Isothermal Nucleic Acid Amplification

LAMP is a technique for the amplification of DNA or RNA (when reverse transcriptase is incorporated) based on a strand displacement reaction and the formation of stem-loop structures under isothermal conditions. It uses the Bacillus stearothermophilus DNA polymerase (Bst DNA polymerase) and a set of four to six specifically designed primers that hybridize to six or eight different parts of the target DNA sequence.

Multiple displacement amplification (MDA) is the most widely used whole-genome amplification (WGA) technique that utilizes a strand-displacing DNA polymerase, such as Phi29 polymerase and random hexamers to amplify the genome under isothermal conditions.

RPA is an isothermal amplification mechanism that operates at low temperature and is based on strand invasion that is accomplished by a cocktail of recombinase enzymes, single-stranded binding proteins, and strand displacing DNA polymerases.

Helicase-dependent amplification is an isothermal amplification method that utilizes helicase to unwind double-stranded DNA, enabling primer annealing and extension with strand displacing DNA polymerase, such as Bst DNA polymerase.

Nucleic acid sequence-based amplification is a technique for amplifying RNA, based on initial target extension by reverse transcriptase and subsequent transcript generation by RNA polymerase, such as T7 RNA polymerase. NASBA reactions require isothermal conditions and additional RNase H enzyme, that is used to degrade the RNA strand in an RNA/DNA hybrid.

Transcription-mediated amplification is a technique that involves isothermal amplification of RNA by utilizing two enzymes: reverse transcriptase (RT) and T7 RNA polymerase. The main difference from NASBA is the intrinsic RNase H activity of RT enzyme that hydrolyzes the RNA strand in an RNA/DNA hybrid.

Strand displacement amplification is a technique that combines the nicking action of restriction endonuclease and the strand-displacing activity of polymerase. Repeated cycles of nicking and extension results in exponential amplification of target DNA.

Exponential amplification reaction is a technique for the amplification of short oligonucleotides at isothermal conditions. The reaction is initiated by a DNA trigger and further amplification occurs repeatedly and exponentially by utilizing a nicking enzyme and a strand-displacing polymerase.

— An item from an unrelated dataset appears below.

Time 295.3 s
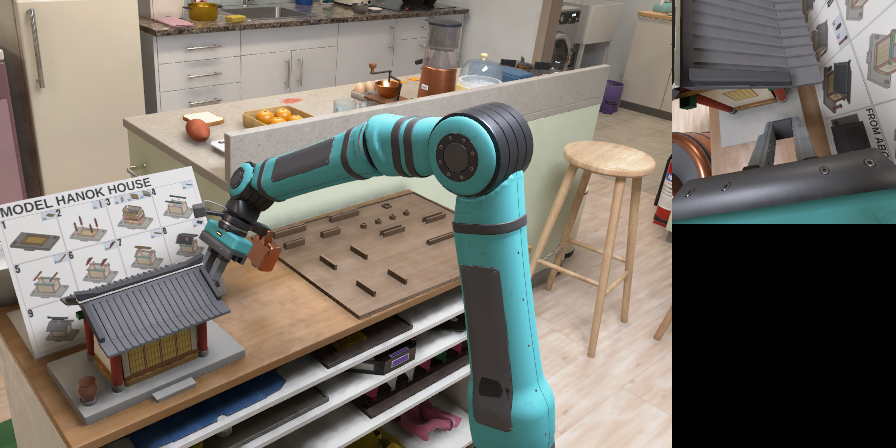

Rolling circle amplification is an isothermal amplification technique where short DNA or RNA primer is amplified into a long single stranded DNA or RNA using a circular DNA template and strand-displacing DNA polymerase, such as Phi29 DNA polymerase. RCA generates a concatemer that contains numerous tandem repeats that are complementary to the circular template.

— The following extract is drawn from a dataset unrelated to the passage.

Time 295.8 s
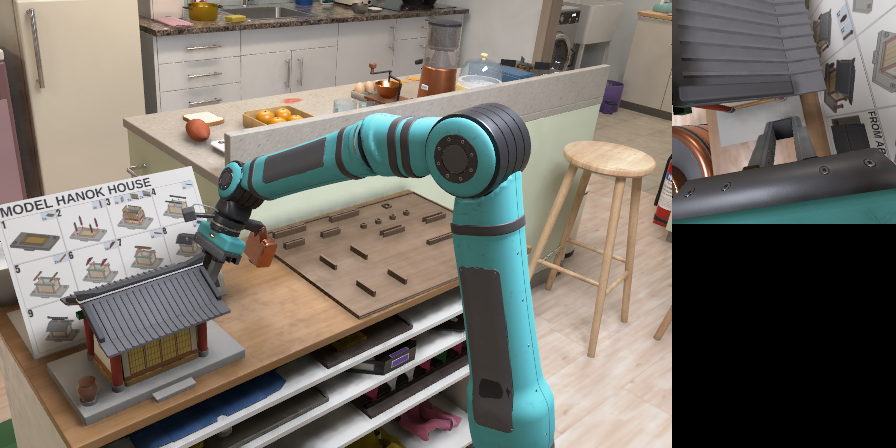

We focus on supplying the raw materials for your assay development. All our enzymes come in liquid form; conventional enzymes contain glycerol in the storage buffer formulation. We do not offer dried-down enzymes or lyophilization services.

Enzymes in lyo-ready format are beneficial when portable, room-temperature stable assays are being developed. Lyo-ready enzymes retain all conventional enzyme characteristics like reproducibility, sensitivity, and specificity required for these assays.

SuperScript IV RT-LAMP Master Mix is available for commercial use and optimized for the best results in LAMP and RT-LAMP. SuperScript IV RT-LAMP Master Mix is provided in glycerol format only.

Nevertheless, we offer lyo-ready components of the Master Mix—the SSIV Reverse Transcriptase, Bst DNA Polymerase, and RNaseOUT RNase inhibitor, as well as the user manual for LAMP reaction setup. These components are available in a glycerol-free format and can be customized further upon request.

Isothermal amplification methods are fast and robust, but they often result in non-specific amplification, leading to false positive results. To help ensure a reliable test result and control non-specific amplification:

• Make sure the work environment and reagents are clean. It is recommended to clean your workspace regularly to prevent contamination.
• Set up the reactions on ice to avoid non-specific amplification products.
• To enhance specificity in methods such as LAMP, primer design and optimization is required. We recommend following the  primer design guidelines. Ensure the primer melting temperature is neither too high nor too low. Low temperature may result in non-specific primer binding, and high temperature may inhibit primer binding to the template.
• Other reaction parameters such as reaction time or Bst DNA polymerase concentration can also be optimized. Depending on primer design and template concentration, Bst DNA polymerase amount per reaction can be decreased down to 1 U. If end-point detection is used, time can be an important factor for non-specific amplification. Reducing the incubation time by several minutes may help distinguish the NTC from the sample.